Why We Make Kidney Stones
Health Tips

Ayurvedic Insights on Kidney Stones

It begins with a knock that’s more a groan than a greeting.
A man stumbles in, clutching his flank, his ID card still swinging from his neck. The clinic smells of Dettol and late monsoon. He doesn’t sit — kidney stones don’t allow such luxuries.
“Doctor,” he whispers, “it’s worse than heartbreak.”
I nod. Pain teaches anatomy faster than any textbook.

He’s a software engineer, proud of never missing a deadline. “Not even to drink water?” I ask. He looks offended. “Who has time for that?”
The scan glows back — three tiny stones, each smaller than a mustard seed, each carrying the weight of his schedule. The body, I’ve learned, keeps perfect time when the mind doesn’t.

A gym trainer comes next, muscles sculpted like a Greek statue, kidneys crumbling inside. “I drink eight protein shakes a day,” he says. “Water?” I ask. “Just a sip after workout.”
His abs are grateful; his kidneys, less so.

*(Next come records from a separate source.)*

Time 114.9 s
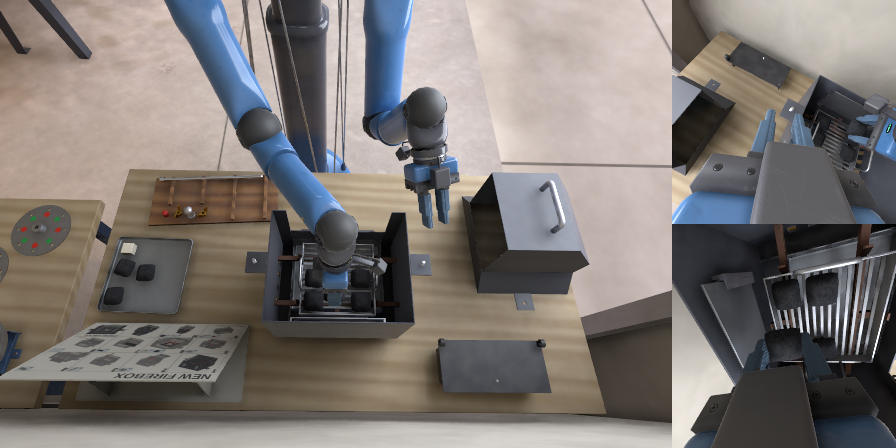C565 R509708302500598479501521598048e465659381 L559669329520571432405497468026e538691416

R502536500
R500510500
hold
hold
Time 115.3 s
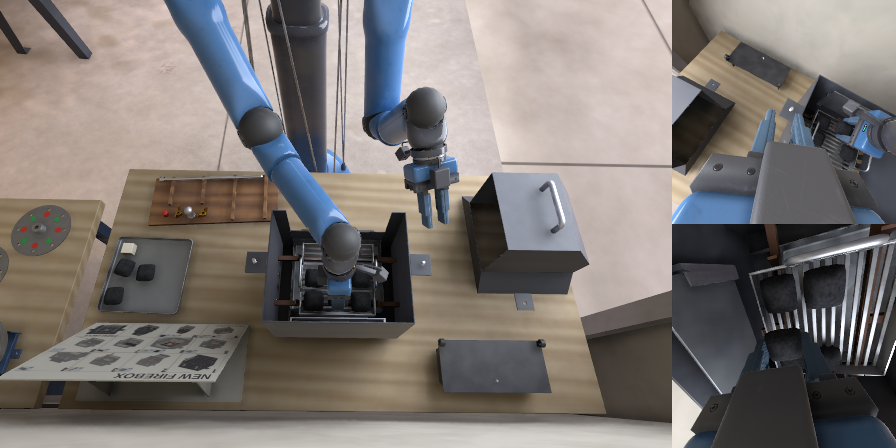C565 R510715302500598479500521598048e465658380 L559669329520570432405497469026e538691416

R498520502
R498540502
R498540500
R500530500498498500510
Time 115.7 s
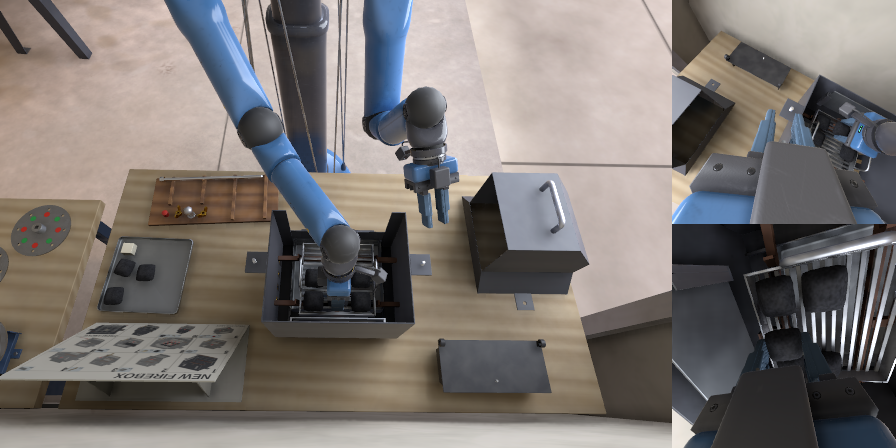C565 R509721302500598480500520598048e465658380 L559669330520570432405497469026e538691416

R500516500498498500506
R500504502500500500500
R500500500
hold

Then there’s the pious teacher who fasts for every Ekadashi. “I eat air and faith,” she smiles. Her ultrasound disagrees — faith has solidified in her right kidney. I tell her, gently, “Even devotion needs hydration.”

One man walks in, sipping cola. ‘Helps me stay awake,’ he says. I nod. ‘Yes — and keeps your stones from leaving.

Not every day, but often enough, a new stone rolls in — each carved from the same stubbornness. — engineers, gym buffs, saints, soda lovers — all turned into unwilling geologists. Every scan is a story of stillness turned solid.
Ayurveda calls it Ashmari — not disease, but crystallised disobedience. The kidneys are rivers, not filters. Block the flow with salt, speed, or suppression, and the current protests in silence, until silence becomes stone.

The cure isn’t only in Punarnava, Gokshura, Pashanabheda, or Varunadi Kwatha. It’s in softness — the willingness to flow, to forgive, to pause. Stones are not made in the kidneys first; they’re shaped in the mind that confuses motion with progress and thirst with weakness.

Once, a patient brought me the pebble he’d passed. “Should I keep it as a reminder?” he asked. I told him, “Only if you remember what hardened before it.”
He left the stone on my table. I keep it there still — a paperweight made of pain, proof that even what hurts can hold things steady.

Every week, I see men cry over stones smaller than mustard seeds. Pain humbles ambition faster than failure. Maybe that’s what nature teaches through the kidney:
Flow, or fossilise.

What we refuse to let flow — water, emotion, or time — hardens inside us. Stones are the body’s way of saying, “You’ve been holding on too long.”